It continues to amaze me how controversial and provocative a topic raw milk is. Every few weeks, it seems, more media outlets are writing and broadcasting about it. In media lingo, raw milk “has legs.”

Most recently, a Washington, DC, NPR station promoted a debate between Sally Fallon of the Weston A. Price Foundation, and Bill Marler, the product liability lawyer. The two debaters threw brickbats at each other, including not a few exaggerations and half-truths.

For instance, they traded jabs about the illness outbreak affecting six children attributed to Organic Pastures Dairy Co. five years ago, in 2006. Fallon continued to say, as she has on a number of occasions, that the two children who became most seriously ill had eaten spinach (the outbreak occurred in the midst of an outbreak of illness from raw spinach) even though the genetic imprint of the E.coli 0157:H7 isolated from several of the children was different from that of the spinach oubreak. I’m not sure why she dwells on that particular inaccuracy, which upsets the families involved no end.

And Marler? He argued as if it’s a simple fact of law that the Amish farmer Daniel Allgyer (the target of a U.S. Food and Drug Administration suit last April seeking a permanent injunction against the shipping of his milk to Maryland) was guilty of “the sale of raw milk across state lines, which is illegal and has been since the late ’80s…” Never mind that the private distribution that occurred wasn’t necessarily “interstate commerce,” and hasn’t been decided by a court–details, details.

And he repeated his cute little quarter-truth about “the reality of the science that raw milk, you know, is a product because of the location of the cow’s teets to the cow’s anus, the likelihood of getting it contaminated is high…”, ignoring the reality that most dairies use automated milking machines that prevent milk from ever coming close “to the cow’s anus,” and that the likelihood of contamination is in fact quite low.

But debates about raw milk attract consumers, and get them riled up.
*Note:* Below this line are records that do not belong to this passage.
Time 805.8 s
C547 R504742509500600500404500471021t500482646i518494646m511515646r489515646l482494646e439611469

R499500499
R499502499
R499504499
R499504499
Just look at the comments following the Fallon-Marler debate. (Yes, I’m part of this media obsession, though like to think I’m different because I’m not partaking on a one-shot or sometime basis.)

The anti-raw milk Web site Real Raw Milk Facts has just come out with documentation of its success in attracting visitors, in an academic “poster” being presented at a conference next week.

The media competitiveness is rubbing off on lawyers, more of whom are angling for business representing individuals allegedly sickened by raw milk. Ron Simon (“My Food Poisoning Lawyer”), has been bragging about his new client in Texas*, growing out of allegedly contaminated raw milk there a few months back.

Link here to Simon’s post: http://www.myfoodpoisoninglawyer.com/2011/07/simon-luke-pursues-raw-milk-salmonella-claims-against-lavon-farms

And as I reported last week, a Minneapolis law firm is handling a case involving Michael Hartmann, the Minnesota farmer being blamed for selling raw milk tainted with E.coli 0157:H7.

Certainly a big part of the reason raw milk is such a provocative discussion topic is that the public health people have used it to deflect attention from truly serious public health problems that the professionals seem unwilling or unable to deal with. As the discussion following my previous post makes clear, there is much disagreement in the scientific community about how campylobacter acts as a food pathogen.

Several of the links highlight the issue. One scientific publication says campylobacter can’t survive with oxygen, yet adapts by creating a biofilm.

Another says it survives in meat by attaching to pseudomomas. And there is much disagreement about how long it survives in any event.

Yet the public health community acts as if it knows everything it needs to know, as if it has ownership of “truth.” Never mind that it can’t figure out a to keep campylobacter (and salmonella) out of two-thirds of our chicken supply. Do public health officials worry about that? No, they just ignore it, and the many thousands of illnesses a year that result, and obsess instead about raw milk.